2 of 266 comments (clear)

  1. Re:Why? by morgan_greywolf · · Score: 5, Informative

    You're both almost right.

    3. You may copy and distribute the Program (or a work based on it, under Section 2) in object code or executable form under the terms of Sections 1 and 2 above provided that you also do one of the following:

            a) Accompany it with the complete corresponding machine-readable source code, which must be distributed under the terms of Sections 1 and 2 above on a medium customarily used for software interchange; or,
            b) Accompany it with a written offer, valid for at least three years, to give any third party, for a charge no more than your cost of physically performing source distribution, a complete machine-readable copy of the corresponding source code, to be distributed under the terms of Sections 1 and 2 above on a medium customarily used for software interchange; or,
    (rest of section 3 omitted since it's irrelevant here)

    Empahsis mine.

    Basically, edu4 could have either distribute the source with the binaries or accompany the binaries with a written offer to distribute the source to any third parties. (I suppose they technically could have done both and still be in compliance, but that seems rather redundant)

  2. Re:What the hell?

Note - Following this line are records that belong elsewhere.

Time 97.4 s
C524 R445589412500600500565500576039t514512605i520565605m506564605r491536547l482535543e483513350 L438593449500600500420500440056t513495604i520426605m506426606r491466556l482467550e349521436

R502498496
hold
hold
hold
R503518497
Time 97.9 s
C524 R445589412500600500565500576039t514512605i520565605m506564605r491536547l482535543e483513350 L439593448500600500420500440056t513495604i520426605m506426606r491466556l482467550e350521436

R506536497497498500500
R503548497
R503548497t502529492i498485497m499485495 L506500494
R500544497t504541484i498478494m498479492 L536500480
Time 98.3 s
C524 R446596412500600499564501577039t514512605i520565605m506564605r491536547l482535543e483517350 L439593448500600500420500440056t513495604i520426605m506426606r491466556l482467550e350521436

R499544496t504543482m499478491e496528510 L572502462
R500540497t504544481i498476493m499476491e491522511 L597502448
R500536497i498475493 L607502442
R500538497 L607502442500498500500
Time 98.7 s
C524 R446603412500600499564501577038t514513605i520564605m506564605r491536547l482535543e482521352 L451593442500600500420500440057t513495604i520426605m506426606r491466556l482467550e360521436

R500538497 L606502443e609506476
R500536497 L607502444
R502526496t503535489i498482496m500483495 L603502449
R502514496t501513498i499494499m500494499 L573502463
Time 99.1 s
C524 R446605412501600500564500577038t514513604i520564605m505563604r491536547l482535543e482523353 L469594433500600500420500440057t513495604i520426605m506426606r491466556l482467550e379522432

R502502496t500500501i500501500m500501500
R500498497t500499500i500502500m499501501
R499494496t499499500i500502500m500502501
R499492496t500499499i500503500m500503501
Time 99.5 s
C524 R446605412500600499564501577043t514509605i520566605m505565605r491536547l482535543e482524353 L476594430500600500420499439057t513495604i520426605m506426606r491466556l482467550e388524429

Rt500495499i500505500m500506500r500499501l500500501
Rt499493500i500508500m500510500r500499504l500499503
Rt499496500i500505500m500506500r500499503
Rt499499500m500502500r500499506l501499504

Crazy French! by Aim+Here · · Score: 5, Informative

    It's an idiosyncracy of French law. The plaintiff here was a customer who did, yes, successfully sue for the source code. It probably couldn't happen in the US or UK.

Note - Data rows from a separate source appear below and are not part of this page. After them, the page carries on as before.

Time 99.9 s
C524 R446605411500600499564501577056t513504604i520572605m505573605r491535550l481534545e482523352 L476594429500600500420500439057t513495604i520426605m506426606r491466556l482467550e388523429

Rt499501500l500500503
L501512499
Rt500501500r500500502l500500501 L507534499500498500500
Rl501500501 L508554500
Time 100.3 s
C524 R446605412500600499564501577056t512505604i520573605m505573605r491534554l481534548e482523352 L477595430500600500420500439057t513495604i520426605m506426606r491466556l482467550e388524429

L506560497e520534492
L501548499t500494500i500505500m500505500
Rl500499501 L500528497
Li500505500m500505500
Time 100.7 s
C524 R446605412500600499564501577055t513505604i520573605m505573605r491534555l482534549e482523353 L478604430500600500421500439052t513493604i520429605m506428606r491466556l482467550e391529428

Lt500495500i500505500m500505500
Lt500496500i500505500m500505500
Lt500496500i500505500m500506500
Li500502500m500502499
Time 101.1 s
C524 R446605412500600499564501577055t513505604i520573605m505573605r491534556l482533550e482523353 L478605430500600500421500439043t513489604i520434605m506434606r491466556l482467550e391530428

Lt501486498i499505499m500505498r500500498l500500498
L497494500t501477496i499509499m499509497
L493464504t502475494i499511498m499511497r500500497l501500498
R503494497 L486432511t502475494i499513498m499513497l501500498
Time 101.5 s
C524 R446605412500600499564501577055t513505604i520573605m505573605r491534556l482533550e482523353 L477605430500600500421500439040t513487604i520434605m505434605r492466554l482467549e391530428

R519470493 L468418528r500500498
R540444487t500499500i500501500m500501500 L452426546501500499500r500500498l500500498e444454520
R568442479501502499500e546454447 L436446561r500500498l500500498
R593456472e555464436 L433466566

    FSF France's take on this finds this noteworthy:

    "But what makes this ruling unique is the fact that the suit was filed by a user of the software, instead of a copyright holder. It's a commonly held belief that only the copyright holder of a work can enforce the license's terms - but that's not true in France. People who received software under the GNU GPL can also request compliance, since the license grants them rights from the authors."

    Just when you thought the German courts were GPL-friendly, this shows up. Vive la France!